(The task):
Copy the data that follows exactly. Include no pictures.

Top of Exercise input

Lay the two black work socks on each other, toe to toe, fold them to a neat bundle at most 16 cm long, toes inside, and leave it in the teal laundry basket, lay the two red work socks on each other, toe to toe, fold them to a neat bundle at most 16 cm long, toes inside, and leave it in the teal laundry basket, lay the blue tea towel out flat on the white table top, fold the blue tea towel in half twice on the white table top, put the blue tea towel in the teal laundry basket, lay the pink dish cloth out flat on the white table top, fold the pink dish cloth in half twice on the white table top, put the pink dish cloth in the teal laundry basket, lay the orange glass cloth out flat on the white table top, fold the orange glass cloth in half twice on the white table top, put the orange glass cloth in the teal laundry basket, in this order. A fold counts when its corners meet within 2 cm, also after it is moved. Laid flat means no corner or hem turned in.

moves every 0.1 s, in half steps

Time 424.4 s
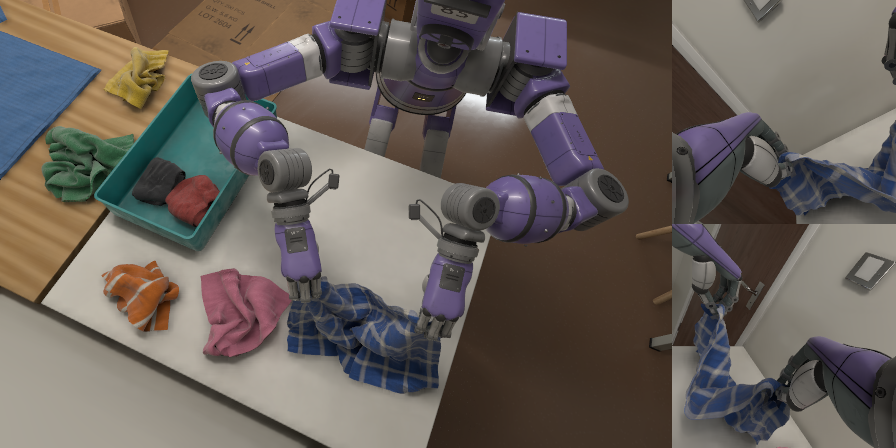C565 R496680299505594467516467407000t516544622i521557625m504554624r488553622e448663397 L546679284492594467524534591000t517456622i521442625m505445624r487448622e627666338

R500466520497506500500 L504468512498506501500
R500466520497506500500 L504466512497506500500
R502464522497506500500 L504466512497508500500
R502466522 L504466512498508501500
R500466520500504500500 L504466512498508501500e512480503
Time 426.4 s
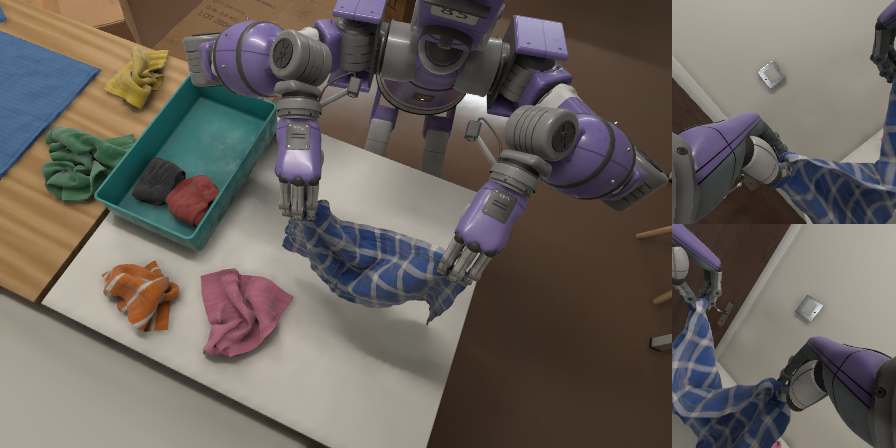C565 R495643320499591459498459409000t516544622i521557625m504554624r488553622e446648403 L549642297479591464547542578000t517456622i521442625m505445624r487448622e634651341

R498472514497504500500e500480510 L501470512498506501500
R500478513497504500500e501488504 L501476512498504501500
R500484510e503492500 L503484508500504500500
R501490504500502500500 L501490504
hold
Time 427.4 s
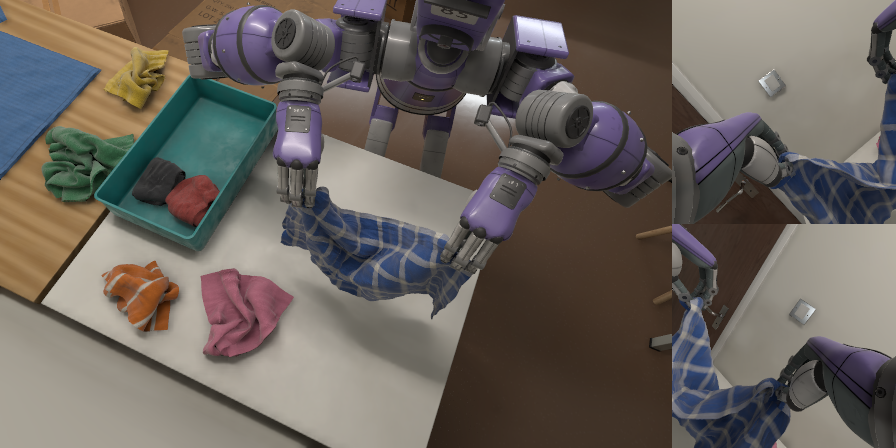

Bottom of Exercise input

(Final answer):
Lay the two black work socks on each other, toe to toe, fold them to a neat bundle at most 16 cm long, toes inside, and leave it in the teal laundry basket, lay the two red work socks on each other, toe to toe, fold them to a neat bundle at most 16 cm long, toes inside, and leave it in the teal laundry basket, lay the blue tea towel out flat on the white table top, fold the blue tea towel in half twice on the white table top, put the blue tea towel in the teal laundry basket, lay the pink dish cloth out flat on the white table top, fold the pink dish cloth in half twice on the white table top, put the pink dish cloth in the teal laundry basket, lay the orange glass cloth out flat on the white table top, fold the orange glass cloth in half twice on the white table top, put the orange glass cloth in the teal laundry basket, in this order. A fold counts when its corners meet within 2 cm, also after it is moved. Laid flat means no corner or hem turned in.

moves every 0.1 s, in half steps

Time 424.4 s
C565 R496680299505594467516467407000t516544622i521557625m504554624r488553622e448663397 L546679284492594467524534591000t517456622i521442625m505445624r487448622e627666338

R500466520497506500500 L504468512498506501500
R500466520497506500500 L504466512497506500500
R502464522497506500500 L504466512497508500500
R502466522 L504466512498508501500
R500466520500504500500 L504466512498508501500e512480503
Time 426.4 s
C565 R495643320499591459498459409000t516544622i521557625m504554624r488553622e446648403 L549642297479591464547542578000t517456622i521442625m505445624r487448622e634651341

R498472514497504500500e500480510 L501470512498506501500
R500478513497504500500e501488504 L501476512498504501500
R500484510e503492500 L503484508500504500500
R501490504500502500500 L501490504
hold
Time 427.4 s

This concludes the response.